Students center of political play

If American college students aren’t getting anything else, they’re getting a lesson in American politics. At least they are if they’re paying attention.

At issue is the clock ticking down on a cheap interest rate for subsidized student loans. At midnight on June 30 — if Congress takes no action or the president vetoes action Congress does take — the “chariot” 3.4 percent interest rate on the loans will balloon into a 6.4 percent “pumpkin.”

The not-so-secret secret? The real percentage rate here is zero — with zero being the chances that the rate will go up July 1. Politicians aren’t real smart much of the time, but few of them are stupid enough to double an interest rate in an election year.

The question isn’t will the rate rise, but how will the continuation of the lower rate be paid for?

In that area, lawmakers are moving hard to the right and the left. Democrats and President Obama want to raise taxes. Republicans want to cut spending.

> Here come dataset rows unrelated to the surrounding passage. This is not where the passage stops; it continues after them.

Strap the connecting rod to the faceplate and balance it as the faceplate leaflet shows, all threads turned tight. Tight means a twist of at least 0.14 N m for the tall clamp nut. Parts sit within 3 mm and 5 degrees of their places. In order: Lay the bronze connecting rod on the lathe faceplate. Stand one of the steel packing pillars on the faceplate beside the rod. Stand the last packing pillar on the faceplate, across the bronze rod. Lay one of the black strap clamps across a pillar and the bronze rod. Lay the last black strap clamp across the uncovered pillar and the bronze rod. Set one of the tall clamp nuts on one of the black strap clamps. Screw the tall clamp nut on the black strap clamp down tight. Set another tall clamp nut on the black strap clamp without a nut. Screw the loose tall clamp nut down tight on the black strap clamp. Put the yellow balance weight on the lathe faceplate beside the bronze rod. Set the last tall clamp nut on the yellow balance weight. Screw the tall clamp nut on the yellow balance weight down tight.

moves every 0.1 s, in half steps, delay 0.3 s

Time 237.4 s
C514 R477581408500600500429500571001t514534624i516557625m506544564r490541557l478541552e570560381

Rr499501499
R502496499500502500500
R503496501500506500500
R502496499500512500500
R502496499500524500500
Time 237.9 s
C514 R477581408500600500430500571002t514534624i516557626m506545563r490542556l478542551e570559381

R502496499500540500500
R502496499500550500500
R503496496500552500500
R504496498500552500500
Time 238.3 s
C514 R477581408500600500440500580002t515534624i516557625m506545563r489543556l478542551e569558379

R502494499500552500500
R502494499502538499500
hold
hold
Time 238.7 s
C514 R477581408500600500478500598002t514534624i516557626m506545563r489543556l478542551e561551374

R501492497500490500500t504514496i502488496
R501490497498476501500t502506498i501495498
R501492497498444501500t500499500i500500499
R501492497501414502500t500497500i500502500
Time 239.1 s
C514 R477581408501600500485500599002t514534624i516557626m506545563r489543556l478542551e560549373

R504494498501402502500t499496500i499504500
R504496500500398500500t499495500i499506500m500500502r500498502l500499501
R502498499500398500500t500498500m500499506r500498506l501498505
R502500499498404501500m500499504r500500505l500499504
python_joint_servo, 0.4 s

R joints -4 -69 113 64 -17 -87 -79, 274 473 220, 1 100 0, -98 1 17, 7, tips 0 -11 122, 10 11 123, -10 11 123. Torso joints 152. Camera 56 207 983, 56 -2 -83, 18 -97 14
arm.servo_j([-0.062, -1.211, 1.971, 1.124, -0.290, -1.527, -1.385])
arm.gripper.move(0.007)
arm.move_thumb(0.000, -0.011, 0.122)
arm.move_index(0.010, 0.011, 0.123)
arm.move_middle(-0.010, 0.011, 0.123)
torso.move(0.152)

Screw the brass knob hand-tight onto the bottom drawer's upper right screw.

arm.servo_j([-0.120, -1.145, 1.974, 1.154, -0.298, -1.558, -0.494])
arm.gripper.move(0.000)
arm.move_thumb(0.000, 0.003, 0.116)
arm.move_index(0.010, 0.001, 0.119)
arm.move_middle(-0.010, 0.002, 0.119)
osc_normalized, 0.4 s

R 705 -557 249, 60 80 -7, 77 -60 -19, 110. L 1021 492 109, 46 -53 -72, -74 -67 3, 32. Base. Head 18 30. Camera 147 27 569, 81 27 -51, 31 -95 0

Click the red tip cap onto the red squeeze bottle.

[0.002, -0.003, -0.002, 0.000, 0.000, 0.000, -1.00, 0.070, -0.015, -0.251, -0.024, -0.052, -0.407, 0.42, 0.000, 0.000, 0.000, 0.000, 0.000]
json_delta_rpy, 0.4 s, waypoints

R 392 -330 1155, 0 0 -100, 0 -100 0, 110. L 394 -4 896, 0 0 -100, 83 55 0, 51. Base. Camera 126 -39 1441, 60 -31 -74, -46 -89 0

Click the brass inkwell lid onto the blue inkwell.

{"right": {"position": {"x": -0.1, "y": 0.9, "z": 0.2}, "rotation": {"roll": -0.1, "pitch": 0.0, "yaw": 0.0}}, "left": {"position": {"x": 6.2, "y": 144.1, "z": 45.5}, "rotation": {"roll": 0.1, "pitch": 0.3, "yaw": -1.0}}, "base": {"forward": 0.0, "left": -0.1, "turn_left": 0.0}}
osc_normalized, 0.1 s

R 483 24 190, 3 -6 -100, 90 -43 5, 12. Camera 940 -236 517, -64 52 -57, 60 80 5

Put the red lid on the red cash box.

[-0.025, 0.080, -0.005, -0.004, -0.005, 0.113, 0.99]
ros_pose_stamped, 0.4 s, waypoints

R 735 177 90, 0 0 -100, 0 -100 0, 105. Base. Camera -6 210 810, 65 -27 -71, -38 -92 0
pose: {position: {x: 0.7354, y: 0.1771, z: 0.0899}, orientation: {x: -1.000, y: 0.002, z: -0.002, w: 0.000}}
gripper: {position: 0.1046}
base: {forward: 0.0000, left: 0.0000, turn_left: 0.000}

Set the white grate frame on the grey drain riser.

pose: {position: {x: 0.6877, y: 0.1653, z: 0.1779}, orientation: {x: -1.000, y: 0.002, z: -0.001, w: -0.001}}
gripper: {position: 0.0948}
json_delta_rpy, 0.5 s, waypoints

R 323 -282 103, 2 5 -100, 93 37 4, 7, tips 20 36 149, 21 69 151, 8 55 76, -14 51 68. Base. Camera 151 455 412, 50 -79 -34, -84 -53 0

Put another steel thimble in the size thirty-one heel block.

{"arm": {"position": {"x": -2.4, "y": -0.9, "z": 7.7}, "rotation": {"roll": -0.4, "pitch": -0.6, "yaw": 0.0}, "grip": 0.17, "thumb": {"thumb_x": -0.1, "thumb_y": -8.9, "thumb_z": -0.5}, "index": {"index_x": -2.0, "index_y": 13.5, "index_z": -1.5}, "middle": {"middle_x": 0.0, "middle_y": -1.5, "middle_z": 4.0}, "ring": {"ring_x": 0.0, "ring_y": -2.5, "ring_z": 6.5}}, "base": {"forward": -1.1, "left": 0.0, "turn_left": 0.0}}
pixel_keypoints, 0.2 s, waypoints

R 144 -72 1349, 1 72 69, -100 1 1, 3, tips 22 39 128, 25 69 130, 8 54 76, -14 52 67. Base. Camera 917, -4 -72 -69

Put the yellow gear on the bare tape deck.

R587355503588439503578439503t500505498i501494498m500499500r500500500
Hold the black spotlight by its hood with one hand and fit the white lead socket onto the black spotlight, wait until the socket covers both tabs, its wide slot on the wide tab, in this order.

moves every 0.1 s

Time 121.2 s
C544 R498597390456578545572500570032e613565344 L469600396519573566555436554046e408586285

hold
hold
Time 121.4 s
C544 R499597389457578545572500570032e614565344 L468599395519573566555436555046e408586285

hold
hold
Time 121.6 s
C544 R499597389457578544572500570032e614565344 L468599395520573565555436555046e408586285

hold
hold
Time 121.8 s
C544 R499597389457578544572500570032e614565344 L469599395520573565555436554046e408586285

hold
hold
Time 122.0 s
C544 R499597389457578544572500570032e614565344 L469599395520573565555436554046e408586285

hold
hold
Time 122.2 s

The GOP got the first not-purely-rhetorical salvo out Friday when the House voted 215-195 to extend the lower rate by cutting into their favorite target — funding for Obama’s signature health care reform act.

That’s expected to go nowhere in the Democratic-led Senate, where the sentiment — as it was with Democrats in the House — is to pay for the lower student loan rate by cutting into subsidies to oil and natural gas companies or by increasing Medicare and Social Security taxes paid by wealthier Americans.

Here’s what the battle boils down to, at least today. The Obama administration says that allowing the Stafford loan rate to go up to 6.4 percent would increase the average cost to the student over the lifetime of the loan to a whopping $1,000. The loans can be paid back over a 10-year period, so that amounts to an average added “burden” of $100 a year, or $8.33 a month.

But let’s look at it even further. The maximum amount of subsidized Stafford loans that can be borrowed is $23,000. If a student borrowed that amount, the difference in interest repaid over 10 years, according to Sallie Mae’s student loan calculator, would be $4,600, or $39 per month.

Also, all or part of Stafford loans can be forgiven by the federal government if the student performs military service, volunteer work, teaches or practices medicine in certain types of communities or is involved in circumstances specified by the student loan’s forgiveness plan.

What neither political party is noting, however, is that the loan program in question only covers a part of student (and parental) debt. Unsubsidized Stafford loans will be unaffected by any expected legislation from either party. Those loans remain at 6.4 percent. Parents who take out Plus loans for their children pay an even higher percentage, 7.9 percent.

The loan rate, and even how these politicians end up paying for it, isn’t the real issue here. Given the rise in energy markets, oil and natural gas companies could very well do with less subsidizing. Could wealthier Americans afford to pay more in Social Security and Medicare taxes? Probably so. What about diverting the health care funds? Obama and Democrats say Republicans want to wreck funding for preventative health care for women and children, but Democrats voted this year to take money from that same fund to keep doctors’ Medicare reimbursement from falling, and in Obama’s budget plan in February, he proposed to take $4 billion from the preventative care fund to pay for some other programs that he placed a higher priority on. It doesn’t seem to hurt women and children in those cases.

So, we’ll let the politicians shove the paper around in figuring out how to fund the inevitable. But what is sadly missing in all of this is what should be the basis of college — education.

In whatever legislation is forthcoming to keep these rates down, we would love to see a requirement that students (and maybe their parents as well) take some type of class or counseling on managing their debt before they’re allowed to borrow any money. Too many students and their families go into this smorgasbord of borrowing hungry and naive, gorging on what looks to be a cheap bill of fare and then swooning when they see the check for the whole meal.

But we’ll say again, given the inability of federal lawmakers and the president to run the country with any thought as to how the debt they’re racking up will wreck the lives of future generations, we doubt something so entrenched in common sense as teaching students how to deal with debt would ever cross their minds.


waltspecht 3 years, 7 months ago

This all started as a scam to make more money for Colleges and their employees. I can remember going to CCNY in the Sixties. The College was free if you had the grades to get in. Many with the grades also had Regents and Sat schlorships to pay for books and student fees. Then students could also borrow money at a very low interest rate. I know many that moved out of their Parents house on paper, got the loan and then invested the money. Then the Colleges saw how they could get in on this gravy train. They have been doing it ever since. Producing far more graduates then there werwe jobs in the economy. If you look, college costs have steadily risen, almost to the same as healthcare. Plus look at the number of graduates selling shoes at the Mall. It has turned into a money mill.